Bye-Bye Beer? Americans Drinking Less Beer, Turning to Wine And Liquor Instead
From the Strong Beer Festival at Steele Indian School Park
Two decades ago, beer was king around these parts, with nearly half of Americans saying they preferred to drink beer over wine or liquor. But Gallup's new survey of alcoholic preferences shows that number -- and annual domestic production -- was down 20 percent in 2012.
If you look at the number of special breweries, though, it would seem to tell a totally different story. In 1980, you could have counted the country's craft breweries on both hands, but these days, they number in the thousands. So, what gives?
The answer is simple: The two fastest-growing segments of the country, young people and non-whites, aren't drinking beer.
According to Derek Thompson, senior editor for The Atlantic, there are other factors at play, too. Consider the average beer drinker, a middle-class male voter. Well, blue-collar workers are still struggling, and when they struggle, so does beer. According to Gallup, beer sales dipped significantly immediately after the 2001 recession and even more sharply again when the Great Recession hit a few years later. It's only starting to rebound now, thanks to craft beer.
But that's part of the problem too.

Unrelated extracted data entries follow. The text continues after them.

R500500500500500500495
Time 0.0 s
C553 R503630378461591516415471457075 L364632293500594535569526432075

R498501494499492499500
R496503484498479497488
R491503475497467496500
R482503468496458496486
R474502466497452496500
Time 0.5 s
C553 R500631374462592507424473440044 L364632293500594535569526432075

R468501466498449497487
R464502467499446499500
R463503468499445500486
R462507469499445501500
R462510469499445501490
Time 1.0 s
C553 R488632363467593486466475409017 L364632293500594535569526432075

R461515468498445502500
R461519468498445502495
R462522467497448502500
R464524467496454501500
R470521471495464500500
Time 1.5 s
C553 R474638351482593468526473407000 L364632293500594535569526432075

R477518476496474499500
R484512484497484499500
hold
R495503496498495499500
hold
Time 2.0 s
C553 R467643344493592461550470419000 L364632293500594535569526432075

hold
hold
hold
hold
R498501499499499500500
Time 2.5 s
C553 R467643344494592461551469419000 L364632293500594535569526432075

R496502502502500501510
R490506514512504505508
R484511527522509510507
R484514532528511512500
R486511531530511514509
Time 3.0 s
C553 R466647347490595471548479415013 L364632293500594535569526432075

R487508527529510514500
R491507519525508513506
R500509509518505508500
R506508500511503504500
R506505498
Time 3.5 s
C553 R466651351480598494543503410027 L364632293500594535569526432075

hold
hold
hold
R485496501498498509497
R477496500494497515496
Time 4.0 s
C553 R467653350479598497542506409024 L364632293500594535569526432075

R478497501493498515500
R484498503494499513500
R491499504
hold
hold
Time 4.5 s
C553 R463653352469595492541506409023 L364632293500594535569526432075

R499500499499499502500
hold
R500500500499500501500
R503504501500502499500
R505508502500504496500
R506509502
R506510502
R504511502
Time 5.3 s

Americans aren't just drinking less, they're paying more for it. With the rise of craft beer came the rise of more expensive brews.
"The problem is that we're drinking less of the cheaper, lighter stuff," Thompson said on NPR. "We're replacing it with some of the more expensive craft beers. And that challenges the business model among these sort of larger brewers that depend on middle-class guys just buying six-pack after six-pack after 24-pack of Bud Light."
Yet another factor is that Americans are more health-conscious these days -- and beer isn't the only industry that's suffering from that. Since 2001, research shows that juice, powdered drinks, and soda also are down, but beverages including wine, bottled water and tea have increased in popularity.
Other forces at play include the appearance of liquor ads on television beginning in the mid-1990s and the growth of California wines since the Judgment of Paris in 1976. Both of which may have contributed to changing tastes in favor of wine and spirits and away from beer.
Of course, the big beer companies aren't going down without a fight. They're trying to capture the craft beer generation through special projects like Anheuser-Busch's Project 12, producing small-batch "tribute" beers named for the ZIP codes where they are made. Miller Coors also set its sights on Millennials with a new line of "small batch" fruit-flavored beers released this summer.